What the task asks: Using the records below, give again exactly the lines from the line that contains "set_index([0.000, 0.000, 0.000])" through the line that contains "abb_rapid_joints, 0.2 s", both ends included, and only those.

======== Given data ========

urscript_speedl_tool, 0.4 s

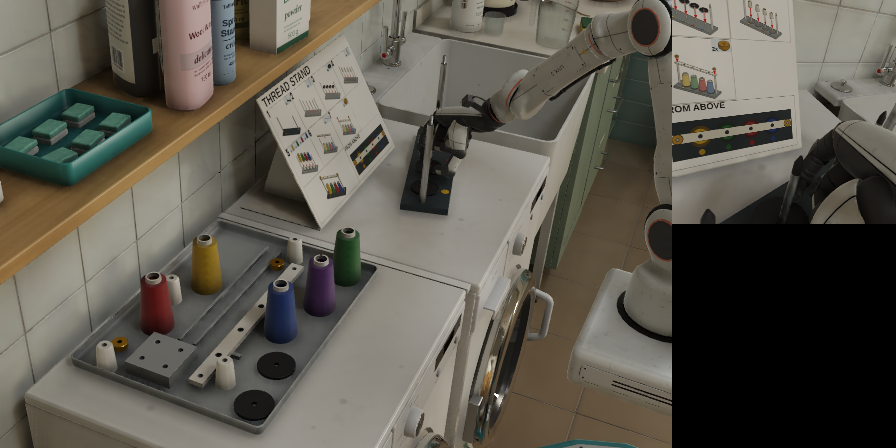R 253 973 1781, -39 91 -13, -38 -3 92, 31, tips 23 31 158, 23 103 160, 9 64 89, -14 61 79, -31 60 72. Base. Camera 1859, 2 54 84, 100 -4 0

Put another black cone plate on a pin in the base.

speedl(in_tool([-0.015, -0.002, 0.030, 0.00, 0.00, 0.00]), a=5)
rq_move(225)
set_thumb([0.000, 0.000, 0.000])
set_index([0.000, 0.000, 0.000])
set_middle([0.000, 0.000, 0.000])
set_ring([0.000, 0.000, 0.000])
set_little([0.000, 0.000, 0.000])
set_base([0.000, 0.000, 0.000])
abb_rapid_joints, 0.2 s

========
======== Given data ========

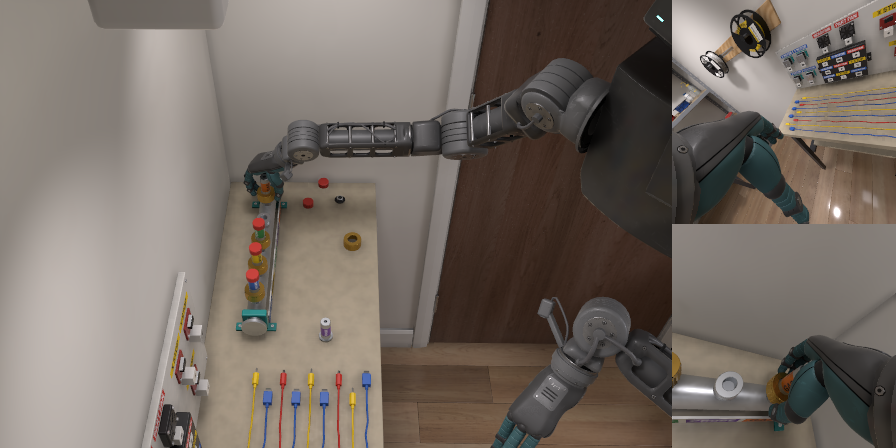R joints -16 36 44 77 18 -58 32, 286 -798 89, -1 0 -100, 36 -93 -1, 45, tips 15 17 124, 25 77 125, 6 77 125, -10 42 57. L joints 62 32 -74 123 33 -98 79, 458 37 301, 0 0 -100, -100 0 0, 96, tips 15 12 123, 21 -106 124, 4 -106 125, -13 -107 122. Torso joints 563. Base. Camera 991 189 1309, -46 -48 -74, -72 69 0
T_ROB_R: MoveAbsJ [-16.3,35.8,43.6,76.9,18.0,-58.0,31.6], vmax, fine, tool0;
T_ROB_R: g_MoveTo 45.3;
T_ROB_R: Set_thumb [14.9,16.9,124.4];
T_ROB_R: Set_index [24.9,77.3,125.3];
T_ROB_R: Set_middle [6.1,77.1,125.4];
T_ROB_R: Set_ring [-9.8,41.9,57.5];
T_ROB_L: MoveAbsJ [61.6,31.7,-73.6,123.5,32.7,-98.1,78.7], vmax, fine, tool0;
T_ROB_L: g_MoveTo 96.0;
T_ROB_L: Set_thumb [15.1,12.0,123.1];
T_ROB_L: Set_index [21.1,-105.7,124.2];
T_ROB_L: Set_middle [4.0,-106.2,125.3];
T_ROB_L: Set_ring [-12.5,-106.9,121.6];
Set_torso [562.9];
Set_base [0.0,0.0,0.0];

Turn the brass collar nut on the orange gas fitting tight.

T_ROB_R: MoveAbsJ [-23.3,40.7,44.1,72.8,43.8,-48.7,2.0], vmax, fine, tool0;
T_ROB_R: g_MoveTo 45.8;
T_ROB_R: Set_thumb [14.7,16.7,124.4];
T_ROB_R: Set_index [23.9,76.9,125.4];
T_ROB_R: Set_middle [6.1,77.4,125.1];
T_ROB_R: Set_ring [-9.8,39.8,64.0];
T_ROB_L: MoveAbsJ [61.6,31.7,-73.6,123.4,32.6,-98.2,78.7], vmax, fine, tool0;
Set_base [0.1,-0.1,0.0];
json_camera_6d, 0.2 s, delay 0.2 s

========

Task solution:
set_index([0.000, 0.000, 0.000])
set_middle([0.000, 0.000, 0.000])
set_ring([0.000, 0.000, 0.000])
set_little([0.000, 0.000, 0.000])
set_base([0.000, 0.000, 0.000])
abb_rapid_joints, 0.2 s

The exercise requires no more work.